Authors Arboleda Forero V , Cruzate Hernández JP , Yepes Restrepo M , Higuita-Gutiérrez LF 

Received 5 August 2023

Accepted for publication 14 October 2023

Published 23 November 2023 Volume 2023:17 Pages 3057—3066

DOI https://doi.org/10.2147/PPA.S434030

Checked for plagiarism Yes

Review by Single anonymous peer review

Peer reviewer comments 3

Editor who approved publication: Dr Johnny Chen



Valentina Arboleda Forero,1 Jhanelis Patricia Cruzate Hernández,1 Maricela Yepes Restrepo,1 Luis Felipe Higuita-Gutiérrez1,2

1School of Microbiology, Universidad de Antioquia, Medellín, Colombia; 2School of Medicine, Universidad Cooperativa de Colombia, Medellín, Colombia

Correspondence: Luis Felipe Higuita-Gutiérrez, Email [email protected]

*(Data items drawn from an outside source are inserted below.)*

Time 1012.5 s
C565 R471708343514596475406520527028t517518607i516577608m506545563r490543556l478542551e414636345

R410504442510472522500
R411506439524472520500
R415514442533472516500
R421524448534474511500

Objective: To describe the frequency of self-medication with antibiotics and its associated factors in Medellín, Colombia.
Methods: A descriptive study was conducted on 778 individuals surveyed regarding sociodemographic characteristics, self-medication with antibiotics, reasons for using these drugs, and types of antibiotics used. The analysis was performed in SPSS using absolute and relative frequencies with their corresponding confidence intervals, chi-square test, and logistic regression.
Results: The frequency of self-medication with antibiotics was 46% (95% CI 42.5– 49.5), with 47.4% (95% CI 42.2– 52.5) of the population using antibiotics without medical prescription for flu-like symptoms related to COVID-19. Amoxicillin (33.7%), azithromycin (10.9%), and cephalexin (4.7%) were the most used antibiotics. The main factors associated with self-medication were age group, zone of residence, and lack of information on the appropriate use of these medications.
Conclusion: The city exhibits a high frequency of self-medication with antibiotics, predominantly in conditions where they are ineffective, such as flu-like symptoms related to COVID-19. These findings highlight the contribution of the COVID-19 pandemic to bacterial resistance through self-medication and underscore the need to implement targeted actions to control the use of these medications.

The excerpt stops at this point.